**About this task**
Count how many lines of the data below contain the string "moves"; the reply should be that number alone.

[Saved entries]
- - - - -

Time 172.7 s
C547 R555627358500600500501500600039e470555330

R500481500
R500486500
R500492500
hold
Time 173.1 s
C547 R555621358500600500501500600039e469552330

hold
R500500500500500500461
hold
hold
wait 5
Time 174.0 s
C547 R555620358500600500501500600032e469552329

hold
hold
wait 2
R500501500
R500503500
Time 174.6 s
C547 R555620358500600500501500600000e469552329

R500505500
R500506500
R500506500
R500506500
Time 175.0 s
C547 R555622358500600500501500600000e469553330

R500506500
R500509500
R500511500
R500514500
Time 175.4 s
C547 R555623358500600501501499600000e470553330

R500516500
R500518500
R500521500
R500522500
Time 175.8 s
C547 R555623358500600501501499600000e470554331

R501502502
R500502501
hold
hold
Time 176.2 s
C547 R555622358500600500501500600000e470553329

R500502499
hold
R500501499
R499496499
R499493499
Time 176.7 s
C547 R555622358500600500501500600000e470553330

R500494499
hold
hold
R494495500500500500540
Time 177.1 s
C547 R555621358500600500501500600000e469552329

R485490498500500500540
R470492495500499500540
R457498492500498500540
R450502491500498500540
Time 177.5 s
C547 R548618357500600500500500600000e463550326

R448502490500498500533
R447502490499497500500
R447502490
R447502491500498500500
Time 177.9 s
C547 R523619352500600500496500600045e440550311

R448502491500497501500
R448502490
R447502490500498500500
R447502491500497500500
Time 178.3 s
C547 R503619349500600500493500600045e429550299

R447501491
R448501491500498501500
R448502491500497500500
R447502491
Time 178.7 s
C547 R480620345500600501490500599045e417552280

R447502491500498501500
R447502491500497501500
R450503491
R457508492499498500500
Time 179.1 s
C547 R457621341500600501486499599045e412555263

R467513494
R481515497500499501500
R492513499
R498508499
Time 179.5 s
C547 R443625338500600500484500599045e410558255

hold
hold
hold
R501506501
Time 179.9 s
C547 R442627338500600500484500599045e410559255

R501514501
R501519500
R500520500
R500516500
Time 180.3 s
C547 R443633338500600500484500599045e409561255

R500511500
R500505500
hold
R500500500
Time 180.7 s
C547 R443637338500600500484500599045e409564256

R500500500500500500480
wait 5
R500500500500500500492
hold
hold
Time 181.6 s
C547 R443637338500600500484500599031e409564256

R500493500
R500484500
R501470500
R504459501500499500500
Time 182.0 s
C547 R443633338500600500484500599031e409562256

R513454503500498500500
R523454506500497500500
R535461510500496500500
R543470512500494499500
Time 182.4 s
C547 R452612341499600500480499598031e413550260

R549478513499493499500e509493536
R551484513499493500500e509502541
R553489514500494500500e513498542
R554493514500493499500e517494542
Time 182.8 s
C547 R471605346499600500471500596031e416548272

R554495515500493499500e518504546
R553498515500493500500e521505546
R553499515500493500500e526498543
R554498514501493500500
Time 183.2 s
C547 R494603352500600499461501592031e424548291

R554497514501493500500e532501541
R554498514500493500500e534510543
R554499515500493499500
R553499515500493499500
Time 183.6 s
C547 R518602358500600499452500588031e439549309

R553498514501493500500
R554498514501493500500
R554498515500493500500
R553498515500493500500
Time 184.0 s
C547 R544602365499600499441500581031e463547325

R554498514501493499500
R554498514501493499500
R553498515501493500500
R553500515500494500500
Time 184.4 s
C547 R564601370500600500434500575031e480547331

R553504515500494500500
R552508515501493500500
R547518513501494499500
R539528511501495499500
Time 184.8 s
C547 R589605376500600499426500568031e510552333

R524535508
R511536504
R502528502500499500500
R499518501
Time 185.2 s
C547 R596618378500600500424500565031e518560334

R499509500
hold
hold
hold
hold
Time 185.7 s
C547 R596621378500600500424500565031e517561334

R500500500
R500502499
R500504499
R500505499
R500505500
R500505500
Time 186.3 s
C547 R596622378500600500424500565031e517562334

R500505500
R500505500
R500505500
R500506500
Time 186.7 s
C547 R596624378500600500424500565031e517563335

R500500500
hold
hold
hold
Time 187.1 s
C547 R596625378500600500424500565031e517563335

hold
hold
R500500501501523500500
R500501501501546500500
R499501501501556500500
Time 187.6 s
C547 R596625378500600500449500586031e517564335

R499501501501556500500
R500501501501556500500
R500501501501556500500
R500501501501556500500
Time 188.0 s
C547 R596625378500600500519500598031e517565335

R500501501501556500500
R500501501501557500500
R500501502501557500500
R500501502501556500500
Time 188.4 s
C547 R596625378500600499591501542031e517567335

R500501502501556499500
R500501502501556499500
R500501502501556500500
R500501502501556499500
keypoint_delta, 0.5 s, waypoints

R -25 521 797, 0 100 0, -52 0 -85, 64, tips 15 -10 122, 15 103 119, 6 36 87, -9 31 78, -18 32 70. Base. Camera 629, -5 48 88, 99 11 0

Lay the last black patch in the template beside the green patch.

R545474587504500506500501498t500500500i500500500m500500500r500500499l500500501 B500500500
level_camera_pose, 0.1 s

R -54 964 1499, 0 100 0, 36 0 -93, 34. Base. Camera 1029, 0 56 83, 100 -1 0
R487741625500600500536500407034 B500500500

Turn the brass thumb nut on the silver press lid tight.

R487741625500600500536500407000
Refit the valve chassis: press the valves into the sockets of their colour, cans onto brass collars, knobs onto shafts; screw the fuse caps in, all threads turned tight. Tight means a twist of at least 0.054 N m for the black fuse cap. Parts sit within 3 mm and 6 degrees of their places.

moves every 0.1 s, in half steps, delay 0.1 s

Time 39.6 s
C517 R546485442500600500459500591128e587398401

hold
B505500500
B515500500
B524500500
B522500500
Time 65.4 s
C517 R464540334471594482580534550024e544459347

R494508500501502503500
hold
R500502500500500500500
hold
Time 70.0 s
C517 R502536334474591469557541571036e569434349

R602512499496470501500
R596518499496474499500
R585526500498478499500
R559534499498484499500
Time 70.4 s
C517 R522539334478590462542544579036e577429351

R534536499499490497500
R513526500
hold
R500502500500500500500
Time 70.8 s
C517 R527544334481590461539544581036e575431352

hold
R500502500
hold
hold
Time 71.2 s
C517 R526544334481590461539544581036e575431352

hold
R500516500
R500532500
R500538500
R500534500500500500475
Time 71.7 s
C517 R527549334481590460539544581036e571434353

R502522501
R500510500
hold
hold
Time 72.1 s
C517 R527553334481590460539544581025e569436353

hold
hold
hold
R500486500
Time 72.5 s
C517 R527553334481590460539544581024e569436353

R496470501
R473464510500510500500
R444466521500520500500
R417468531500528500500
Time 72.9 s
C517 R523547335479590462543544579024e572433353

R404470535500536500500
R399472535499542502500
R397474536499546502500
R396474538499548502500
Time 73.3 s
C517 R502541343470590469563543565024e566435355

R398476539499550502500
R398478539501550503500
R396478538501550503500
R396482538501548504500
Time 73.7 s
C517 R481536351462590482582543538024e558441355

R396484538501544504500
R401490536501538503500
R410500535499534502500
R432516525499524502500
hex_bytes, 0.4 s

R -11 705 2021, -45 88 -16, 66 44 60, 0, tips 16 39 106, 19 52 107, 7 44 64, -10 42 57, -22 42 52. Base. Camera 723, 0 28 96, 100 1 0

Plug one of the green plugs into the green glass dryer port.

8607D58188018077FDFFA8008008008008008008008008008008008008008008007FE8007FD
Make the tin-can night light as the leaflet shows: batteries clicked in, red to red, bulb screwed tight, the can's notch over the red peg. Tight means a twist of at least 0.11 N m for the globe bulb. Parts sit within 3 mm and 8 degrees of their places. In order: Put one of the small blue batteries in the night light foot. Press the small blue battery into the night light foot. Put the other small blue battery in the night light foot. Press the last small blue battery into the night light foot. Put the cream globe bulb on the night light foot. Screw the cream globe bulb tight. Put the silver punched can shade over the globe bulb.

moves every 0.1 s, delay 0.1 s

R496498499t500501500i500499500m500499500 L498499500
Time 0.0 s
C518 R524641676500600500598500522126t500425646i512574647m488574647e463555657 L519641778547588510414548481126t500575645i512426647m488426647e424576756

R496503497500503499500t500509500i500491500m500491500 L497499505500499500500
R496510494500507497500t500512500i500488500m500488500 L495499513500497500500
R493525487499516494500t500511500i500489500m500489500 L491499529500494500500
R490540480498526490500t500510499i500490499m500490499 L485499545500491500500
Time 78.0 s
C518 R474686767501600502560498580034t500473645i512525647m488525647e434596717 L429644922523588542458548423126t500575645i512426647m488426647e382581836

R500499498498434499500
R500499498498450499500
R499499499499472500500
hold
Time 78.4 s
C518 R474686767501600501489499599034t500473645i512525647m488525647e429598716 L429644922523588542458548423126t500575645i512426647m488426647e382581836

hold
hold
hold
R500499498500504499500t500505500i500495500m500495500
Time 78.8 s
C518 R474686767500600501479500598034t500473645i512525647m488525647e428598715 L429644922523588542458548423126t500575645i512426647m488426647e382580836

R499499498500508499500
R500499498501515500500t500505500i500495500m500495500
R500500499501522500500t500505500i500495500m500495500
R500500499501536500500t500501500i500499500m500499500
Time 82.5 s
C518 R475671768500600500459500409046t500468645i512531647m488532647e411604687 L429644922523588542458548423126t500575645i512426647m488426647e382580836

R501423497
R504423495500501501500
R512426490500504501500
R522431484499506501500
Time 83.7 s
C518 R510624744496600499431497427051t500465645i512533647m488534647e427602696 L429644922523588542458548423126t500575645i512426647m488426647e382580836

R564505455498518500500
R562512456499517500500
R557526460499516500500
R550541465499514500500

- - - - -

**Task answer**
2